Trumps Zollpolitik beschäftigt auch die Gerichte in den USA. Ein US-Handelsgericht hatte am Mittwoch die meisten Zollaufschläge von Trump aufgehoben. Der Präsident hatte sich bei der Verhängung dieser Zölle auf ein Notstandsgesetz von 1977 berufen - damit überschritt er dem Handelsgericht zufolge seine Befugnisse. Die Regierung legte Einspruch gegen das Urteil ein. Ein Berufungsgericht gab diesem statt.

Für die Zeit des Berufungsverfahrens können die Zölle zunächst in Kraft bleiben. Die bereits geltenden Einfuhrzölle in Höhe von 25 Prozent auf Autos, Stahl und Aluminium sind von diesem Gerichtsstreit aber nicht betroffen.

Trump lobte am Freitag in Pennsylvania auch die geplante Kooperation zwischen US Steel und dem japanischen Konzern Nippon Steel. Die Übernahme des US-Unternehmens durch die Japaner steht seit Monaten im Raum, war jedoch von den Gewerkschaften bei US Steel abgelehnt und von Trumps Vorgänger Joe Biden blockiert worden. Auch Trump hatte sich im Wahlkampf als Gegner einer Übernahme von US Steel durch Nippon Steel positioniert.

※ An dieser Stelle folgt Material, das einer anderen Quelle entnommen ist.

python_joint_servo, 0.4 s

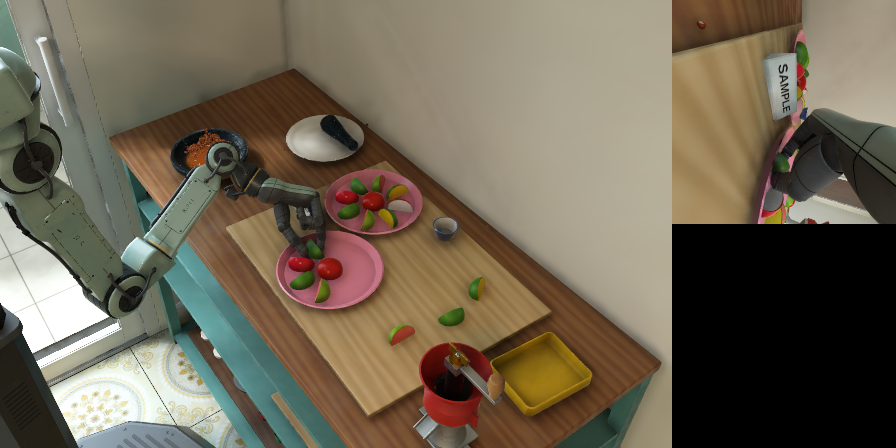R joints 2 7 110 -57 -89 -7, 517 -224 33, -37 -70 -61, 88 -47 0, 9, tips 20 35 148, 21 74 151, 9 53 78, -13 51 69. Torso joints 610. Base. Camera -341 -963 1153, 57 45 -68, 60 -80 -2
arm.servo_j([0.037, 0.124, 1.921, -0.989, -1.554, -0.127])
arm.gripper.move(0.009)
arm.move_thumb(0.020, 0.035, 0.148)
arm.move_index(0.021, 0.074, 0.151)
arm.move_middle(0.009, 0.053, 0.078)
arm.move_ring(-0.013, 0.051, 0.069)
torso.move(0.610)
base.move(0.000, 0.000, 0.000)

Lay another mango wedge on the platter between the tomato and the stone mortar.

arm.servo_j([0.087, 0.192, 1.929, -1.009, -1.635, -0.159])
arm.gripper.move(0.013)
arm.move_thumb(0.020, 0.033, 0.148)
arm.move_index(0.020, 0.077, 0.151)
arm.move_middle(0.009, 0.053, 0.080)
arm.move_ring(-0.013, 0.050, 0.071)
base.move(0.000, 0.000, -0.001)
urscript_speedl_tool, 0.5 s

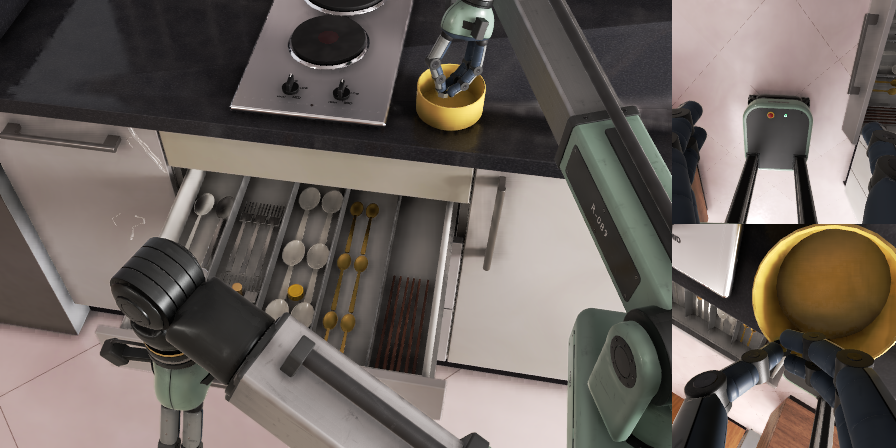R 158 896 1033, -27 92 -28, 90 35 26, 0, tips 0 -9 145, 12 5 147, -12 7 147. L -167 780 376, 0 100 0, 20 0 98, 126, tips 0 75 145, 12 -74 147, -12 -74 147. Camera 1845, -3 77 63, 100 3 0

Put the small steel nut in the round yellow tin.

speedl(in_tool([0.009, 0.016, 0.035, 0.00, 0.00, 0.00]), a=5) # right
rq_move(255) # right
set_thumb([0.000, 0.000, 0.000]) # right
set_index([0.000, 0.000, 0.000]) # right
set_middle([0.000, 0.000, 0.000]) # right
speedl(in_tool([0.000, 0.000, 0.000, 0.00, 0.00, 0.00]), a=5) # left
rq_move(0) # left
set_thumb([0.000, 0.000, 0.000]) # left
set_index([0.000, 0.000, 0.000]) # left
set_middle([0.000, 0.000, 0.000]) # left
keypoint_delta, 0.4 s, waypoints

Am Montag hatte Trump verkündet, es habe eine Einigung zwischen US Steel und Nippon Steel gegeben, ohne Details zu nennen. Am Freitag bekräftigte er, US Steel werde weiterhin "von den USA kontrolliert werden", es werde keine Entlassungen oder Ausgliederungen von Arbeitsplätzen geben. Stattdessen werde Nippon Steel Milliarden Dollar in neue Werke und die Modernisierung von Minen stecken. In der vergangenen Woche hatte Trump gesagt, der Hauptsitz von US Steel werde Pittsburgh im Bundesstaat Pennsylvania bleiben.

Trump versprach zudem, Nippon Steel werde im Rahmen der Vereinbarung 2,2 Milliarden Dollar in die Produktion des Werks Mon Valley Works-Irvin investieren. Weitere sieben Milliarden Dollar würden zusätzlich in die Modernisierung weiterer Stahlwerke gehen sowie in eine Erweiterung der Eisenerzförderung und den Bau neuer Anlagen in den Bundesstaaten Indiana und Minnesota.

Der Vertrag mit dem japanischen Stahlkonzern sei noch nicht geschlossen, sagte Trump später bei seiner Rückkehr nach Washington. "Ich muss den endgültigen Deal mit Nippon noch genehmigen, und wir haben den endgültigen Deal noch nicht gesehen, aber sie sind eine sehr große Verpflichtung eingegangen", sagte der Präsident vor Journalisten.